Gutachten im Todesfall

  • Gutachten über die Tatsache oder Ursache des Todes (Achtung bestehen aber Ausnahmen).
  • Genehmigung zur Feuerbestattung Leichenschau).

Berufstauglichkeitsuntersuchungen

  • Musterungs-, Tauglichkeits- und Verwendungsfähigkeitsuntersuchungen und -gutachten, da diese dem Anlass der Beurteilung für den (künftigen) Dienstherrn dienen, ob der Bewerber für eine bestimmte Verwendung geeignet ist. Die Umsatzsteuerpflicht besteht selbst dann, wenn durch eine derartige Untersuchung die Verschlimmerung einer bestehenden Erkrankung vermieden werden soll, da ein therapeutisches Ziel nicht im Vordergrund steht.
  • Untersuchungen, bei denen die Frage der Tauglichkeit des Untersuchten für eine bestimmte Tätigkeit im Vordergrund steht, z.B. bei Flugtauglichkeitsuntersuchungen. Hierbei handelt es sich nicht um Vorsorgeuntersuchungen.
  • Zeugnisse oder Gutachten über das Seh- und Hörvermögen;
  • Röntgenaufnahmen, die für steuerpflichtige Gutachten, z.B. des TÜV zur Berufstauglichkeit, erstellt werden;
  • psychologische Tauglichkeitstests, die sich ausschließlich auf die Berufsfindung erstrecken.

Sonstige Untersuchungen

  • Experimentelle Untersuchungen bei Tieren im Rahmen der wissenschaftlichen Forschung;
  • Gutachten über die Freiheit des Trinkwassers von Krankheitserregern und über die chemische Zusammensetzung des Wassers;
  • dermatologische Untersuchungen von kosmetischen Stoffen;
  • Gutachten über die pharmakologische Wirkung eines Medikaments beim Menschen.

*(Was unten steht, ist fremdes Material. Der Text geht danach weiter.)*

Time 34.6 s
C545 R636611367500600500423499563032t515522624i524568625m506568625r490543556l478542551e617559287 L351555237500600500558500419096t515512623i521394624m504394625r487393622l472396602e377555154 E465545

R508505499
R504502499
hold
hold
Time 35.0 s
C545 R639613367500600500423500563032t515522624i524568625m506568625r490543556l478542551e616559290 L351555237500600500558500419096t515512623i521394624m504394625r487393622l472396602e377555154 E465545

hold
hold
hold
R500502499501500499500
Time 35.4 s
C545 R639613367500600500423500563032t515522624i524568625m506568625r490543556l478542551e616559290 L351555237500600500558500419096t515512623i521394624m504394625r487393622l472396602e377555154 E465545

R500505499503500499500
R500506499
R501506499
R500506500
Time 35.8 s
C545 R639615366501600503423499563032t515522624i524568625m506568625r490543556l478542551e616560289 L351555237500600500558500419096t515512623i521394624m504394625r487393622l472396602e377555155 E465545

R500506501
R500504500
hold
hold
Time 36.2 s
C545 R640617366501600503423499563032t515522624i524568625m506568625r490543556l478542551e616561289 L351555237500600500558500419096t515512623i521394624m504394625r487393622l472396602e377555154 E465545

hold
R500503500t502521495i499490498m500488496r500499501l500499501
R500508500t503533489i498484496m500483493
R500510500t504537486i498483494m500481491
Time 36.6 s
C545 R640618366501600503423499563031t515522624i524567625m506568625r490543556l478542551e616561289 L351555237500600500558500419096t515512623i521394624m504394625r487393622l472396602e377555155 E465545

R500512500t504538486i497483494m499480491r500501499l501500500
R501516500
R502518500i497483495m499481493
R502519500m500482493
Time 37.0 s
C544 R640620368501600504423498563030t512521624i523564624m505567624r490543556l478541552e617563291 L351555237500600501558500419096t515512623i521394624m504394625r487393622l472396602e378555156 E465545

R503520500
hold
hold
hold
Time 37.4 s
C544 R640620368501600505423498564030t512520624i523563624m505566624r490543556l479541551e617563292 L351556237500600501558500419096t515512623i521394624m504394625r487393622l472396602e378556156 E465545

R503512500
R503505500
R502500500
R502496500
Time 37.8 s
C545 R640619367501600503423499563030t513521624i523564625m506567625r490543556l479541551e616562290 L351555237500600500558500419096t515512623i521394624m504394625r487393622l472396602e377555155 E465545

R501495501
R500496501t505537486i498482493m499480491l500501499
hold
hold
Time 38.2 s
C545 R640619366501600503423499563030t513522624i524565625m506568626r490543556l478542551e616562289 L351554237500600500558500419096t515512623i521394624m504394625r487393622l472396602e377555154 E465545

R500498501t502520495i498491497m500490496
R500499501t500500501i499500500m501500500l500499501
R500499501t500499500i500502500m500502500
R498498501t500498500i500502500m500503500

Sonstige ärztliche Leistungen

  • ärztliche Leistungen der Schönheitschirurgen, wenn kein therapeutisches Ziel im Vordergrund steht (vgl. Abschn. 4.14.1 Abs. 5 Nr. 8 UStAE). Gleiches gilt für vergleichbare Leistungen der Dermatologen, Zahnärzte oder Anästhesisten;
  • Entnahme, Beförderung und Analyse von Nabelschnurblut sowie die Lagerung der in diesem Blut enthaltenen Stammzellen, sofern eine damit zusammenhängende ärztliche Heilbehandlung weder stattgefunden hat noch begonnen wurde oder geplant ist (EuGH-Urteil vom 10.6.2010, C-262/08, UR 2010 S. 526);
  • ärztliche Anzeigen über eine Berufskrankheit als Entscheidungsgrundlage für die Kostenübernahme des Unfallversicherungsträgers, soweit nicht nach Nr. 2 steuerfrei;
  • Medizinisch nicht indizierte Eingriffe, z.B. Beschneidungen aus religiösen Gründen, stellen keine umsatzsteuerfreien Heilbehandlungen im Bereich der Humanmedizin dar. Die Prüfung einer medizinischen Notwendigkeit der Beschneidung ist hierbei in jedem Einzelfall vorzunehmen.